0
0
NLPml~8 mins

NER with spaCy in NLP - Model Metrics & Evaluation

Choose your learning style9 modes available
Metrics & Evaluation - NER with spaCy
Which metric matters for NER with spaCy and WHY

In Named Entity Recognition (NER), we want to find and label words like names, places, or dates correctly. The key metrics are Precision, Recall, and F1-score.

Precision tells us how many of the entities the model found are actually correct. This matters because we don't want to label wrong words as entities.

Recall tells us how many of the real entities the model found. This matters because missing important entities means the model is incomplete.

F1-score balances precision and recall. It gives one number to see how well the model does overall.

We use these metrics because NER is about both finding entities and labeling them correctly.

Confusion matrix for NER (simplified)
          | Predicted Entity | Predicted Non-Entity
    ------|------------------|---------------------
    True  |        TP        |          FN         
    Entity| (correct entity) | (missed entity)     
    ------|------------------|---------------------
    True  |        FP        |          TN         
    Non-  | (wrong entity)   | (correct non-entity) 
    Entity|                  |                     
    

TP = True Positives: entities correctly found.
FP = False Positives: wrong words labeled as entities.
FN = False Negatives: real entities missed.
TN = True Negatives: non-entities correctly ignored.

Precision vs Recall tradeoff with examples

If the model has high precision but low recall, it means it labels entities carefully but misses many real ones. For example, a medical NER system that only tags very sure disease names but misses rare diseases.

If the model has high recall but low precision, it finds most entities but also labels many wrong words. For example, a news NER system that tags many words as people but includes many mistakes.

For NER, a good balance (high F1-score) is important because we want to find most entities and be correct.

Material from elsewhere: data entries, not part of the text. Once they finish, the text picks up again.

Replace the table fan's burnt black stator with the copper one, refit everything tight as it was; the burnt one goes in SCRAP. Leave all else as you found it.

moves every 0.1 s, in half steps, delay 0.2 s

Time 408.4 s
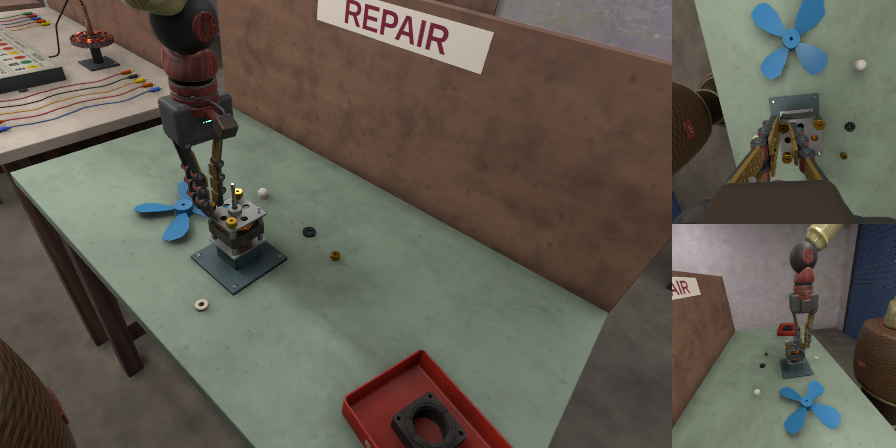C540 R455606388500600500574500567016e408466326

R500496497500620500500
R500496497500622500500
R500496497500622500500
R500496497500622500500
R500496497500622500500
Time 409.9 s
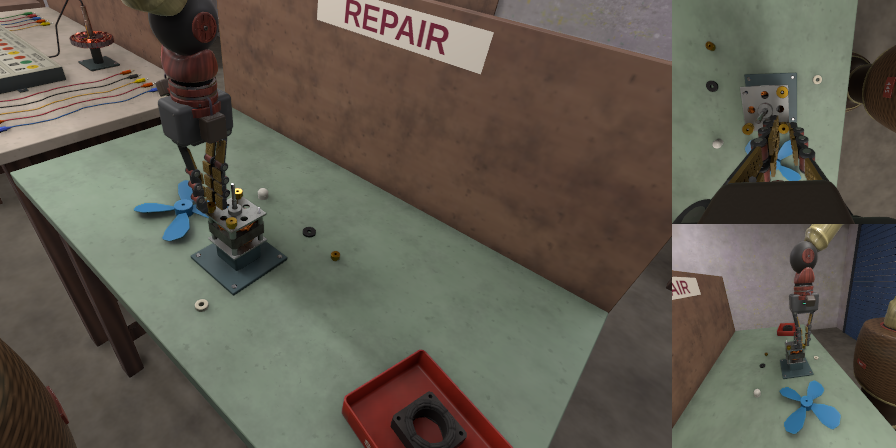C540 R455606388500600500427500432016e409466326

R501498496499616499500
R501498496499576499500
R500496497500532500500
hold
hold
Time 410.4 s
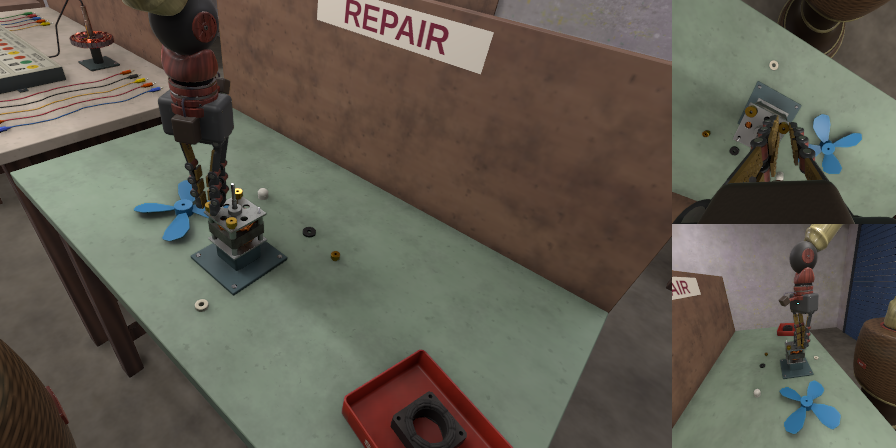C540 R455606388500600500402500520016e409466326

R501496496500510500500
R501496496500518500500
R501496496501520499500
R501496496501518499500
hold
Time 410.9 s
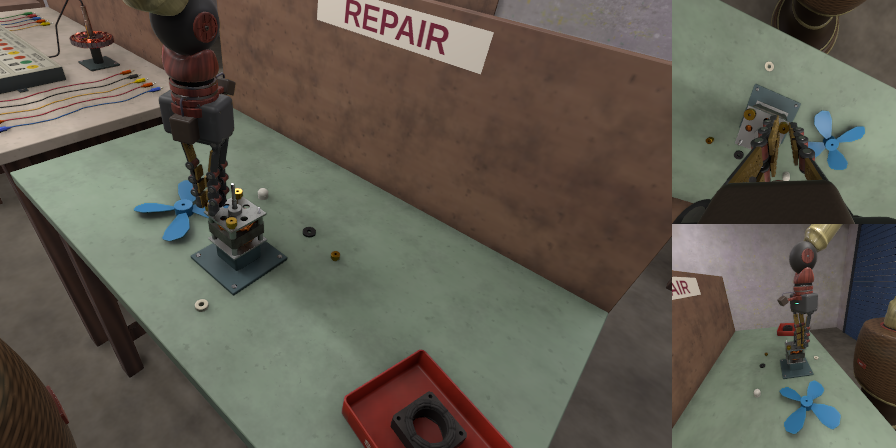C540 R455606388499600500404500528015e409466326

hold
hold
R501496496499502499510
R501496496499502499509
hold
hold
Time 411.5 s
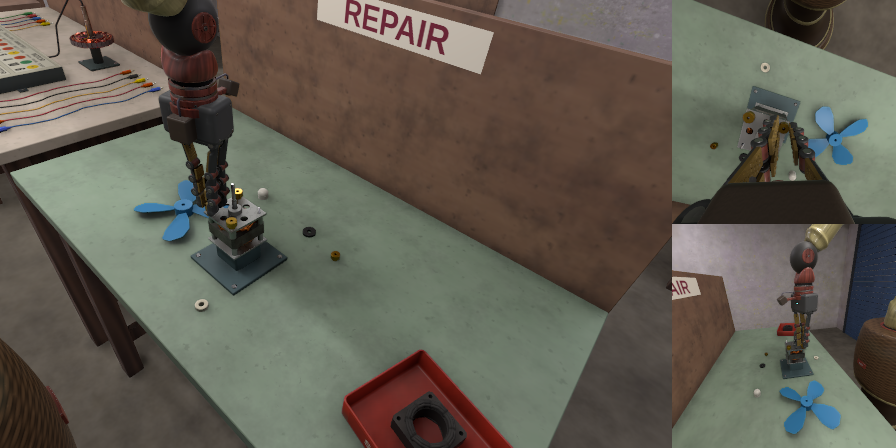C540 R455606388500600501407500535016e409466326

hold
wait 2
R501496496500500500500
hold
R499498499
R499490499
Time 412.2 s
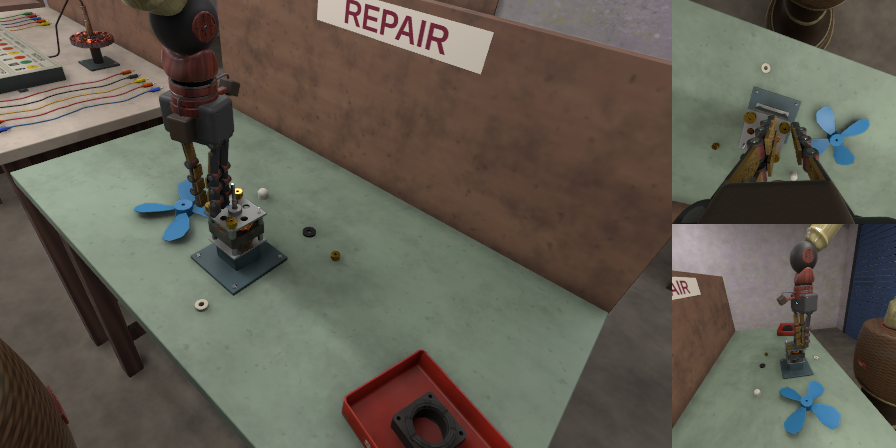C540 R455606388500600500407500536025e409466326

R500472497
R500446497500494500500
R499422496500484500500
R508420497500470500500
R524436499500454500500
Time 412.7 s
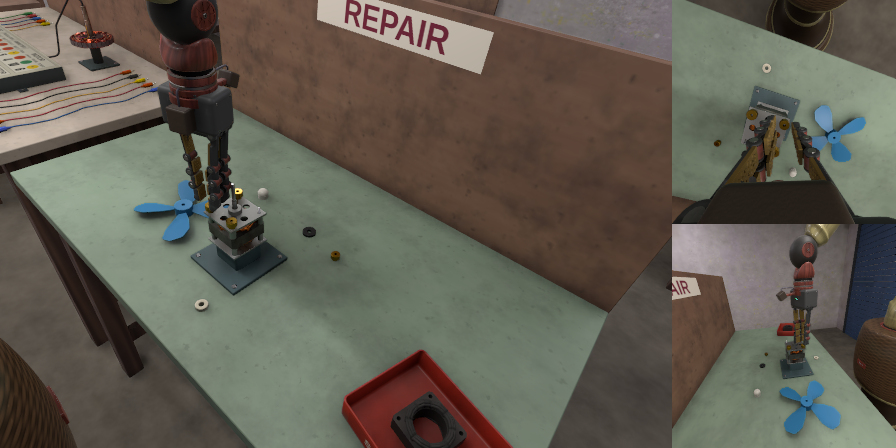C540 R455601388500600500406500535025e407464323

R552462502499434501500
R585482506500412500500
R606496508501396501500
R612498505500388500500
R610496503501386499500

What good vs bad metric values look like for NER

Good NER model: Precision, Recall, and F1-score all above 85%. This means it finds most entities and labels them correctly.

Bad NER model: Precision or Recall below 50%. This means it either misses many entities or makes many wrong labels.

Example: Precision=90%, Recall=40% means many entities missed (bad recall). Precision=40%, Recall=90% means many wrong labels (bad precision).

Common pitfalls in NER metrics
  • Ignoring entity boundaries: Partial matches are not counted as correct. The model must get the full entity right.
  • Data leakage: Testing on data the model saw during training inflates metrics falsely.
  • Imbalanced entities: Some entity types may be rare, so overall metrics can hide poor performance on rare types.
  • Overfitting: Very high training scores but low test scores mean the model memorizes instead of learning.
Self-check: Your model has 98% accuracy but 12% recall on entities. Is it good?

No, this model is not good for NER. The high accuracy is misleading because most words are not entities, so the model guesses "non-entity" most of the time and is right.

The very low recall (12%) means it misses almost all real entities. This defeats the purpose of NER, which is to find entities.

Better metrics to trust are precision, recall, and F1-score on the entity class, not overall accuracy.

Key Result
For NER with spaCy, F1-score balancing precision and recall best shows model quality.